Nun wurde der Abschiedsbrief eines Kaufmannes verlesen, den der Betrüger hinters Licht geführt hatten »Ich muß sterben,« stand darin, »denn ich war schon daran gewöhnt, das Leben in dem Geschäftsladen, den einst mein Urgroßvater errichtet hat, zu verbringen. Er hat mein Geschäft ruiniert; ihm danke ich die Kugel, die ich mir jetzt ins Herz schieße.«
»Noch ein Menschenleben!« sagte der Richter bedeutungsvoll. »Bereuen Sie noch nicht?«
Der Betrüger bleibt stumm.
»Die anderen Zeugen sind eigentlich nebensächlich,« meinte der Richter. »Unser Urteil steht fest. Es handelt sich auch nur mehr um weniger schwere Verbrechen.«
Alle Zeugen entfernten sich. Nur ein Rentier blieb im Saale und bestand darauf, vernommen zu werden.

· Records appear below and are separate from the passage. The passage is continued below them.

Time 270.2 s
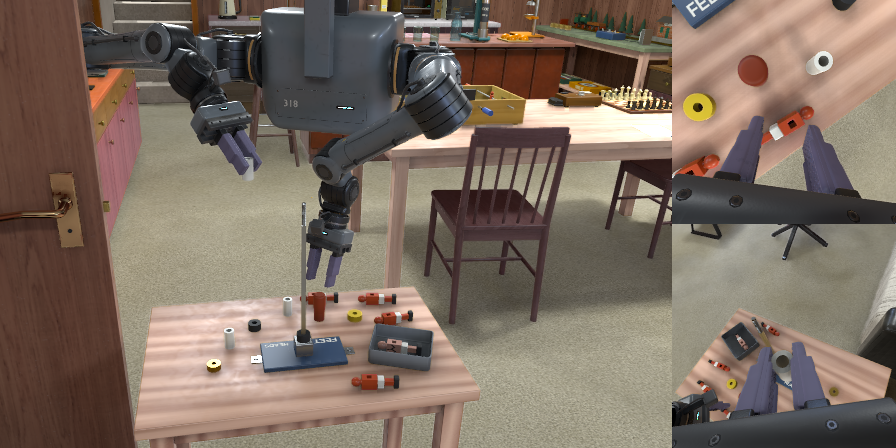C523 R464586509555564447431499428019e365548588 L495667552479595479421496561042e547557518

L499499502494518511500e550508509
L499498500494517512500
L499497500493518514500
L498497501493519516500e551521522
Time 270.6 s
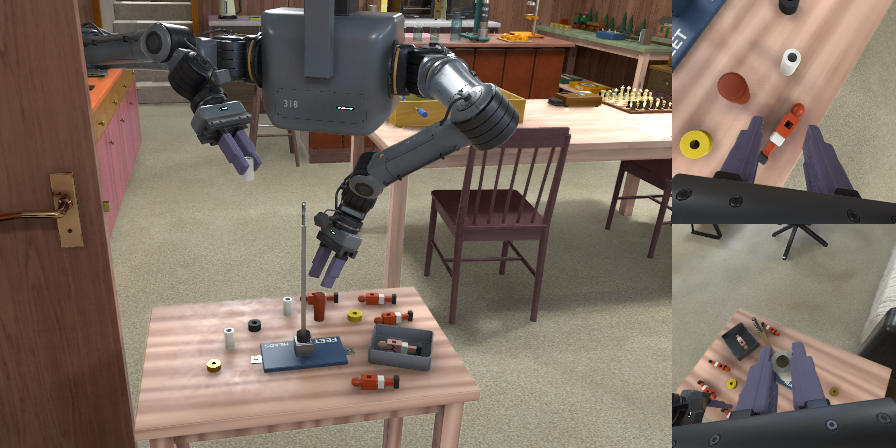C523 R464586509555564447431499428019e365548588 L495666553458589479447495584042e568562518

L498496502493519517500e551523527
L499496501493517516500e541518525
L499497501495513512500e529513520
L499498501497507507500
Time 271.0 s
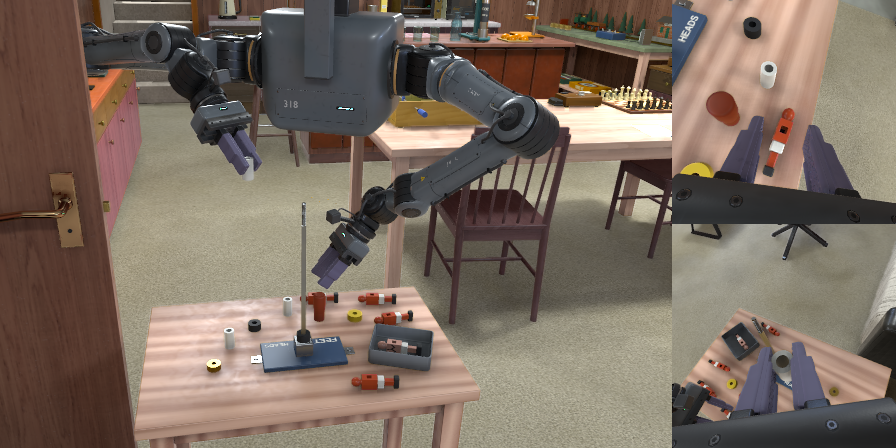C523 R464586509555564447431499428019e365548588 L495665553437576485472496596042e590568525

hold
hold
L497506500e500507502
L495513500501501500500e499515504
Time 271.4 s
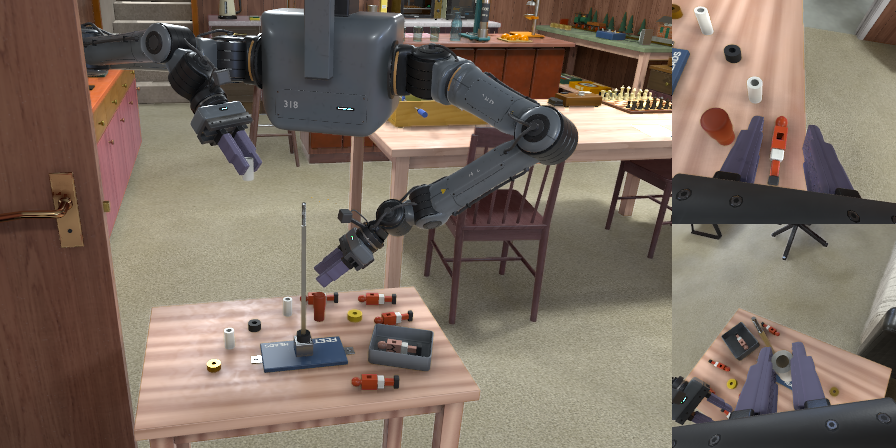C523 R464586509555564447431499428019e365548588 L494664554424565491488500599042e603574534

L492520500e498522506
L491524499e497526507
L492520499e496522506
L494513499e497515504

Dieser Zeuge sagte im Tone des Bedauerns:
»Mir ist recht geschehen. Er hat mir vor zweiundzwanzig Jahren einen mittelgroßen Betrag entlockt. Damals wußte ich noch nicht, wie die Menschen sind. Ich war noch ein ganz unerfahrener Mensch, ein Idealist, ein grüner Junge und Träumer. Man lernt ja . . .«
Da fiel der Betrüger vor seinen Richtern auf die Knie und schrie: »Verdammt mich für lebenslang! Schickt mich in den finstersten Kerker!«
Erstaunt fragte der Richter: »Plötzlich bereuen Sie? Jetzt?! Und gerade diesem Manne haben Sie einen verhältnismäßig geringen Schaden zugefügt!«
Da errötete der Betrüger sogar und gestand:
»Dies ist meine gemeinste Tat gewesen! . . . O, man soll sich auch die Opfer seiner Sünden aussuchen . . . Es gibt Menschen, denen man einen Dienst erweist, indem man sich an ihnen versündigt. Vor zweiundzwanzig Jahren habe ich diesen Mann um ein Geringes betrogen, aber keiner hat größere Zinsen aus diesem meinem Verbrechen gezogen als er. Meine Sünde ist seine erträgnisreichste Spekulation geworden. Seither ist er kein Träumer mehr, kein grüner Junge, kein Idealist. Seither ist ihm kein leidender Mensch vor Augen getreten, dem er nicht lächelnd geantwortet hätte: Schon gut, ich kenne das . . Vor zweiundzwanzig Jahren . . . So sind die Menschen! Man hat seine Erfahrungen! Was habe ich gesündigt an allen, die vor seine Tür traten! Ich habe diesem Manne zu den wucherischesten Wucherzinsen verholfen. Meine Sünde hat ihn gerechtfertigt! O . .«
Die Richter verhängten über den gemeinen Betrüger die schwerste Strafe.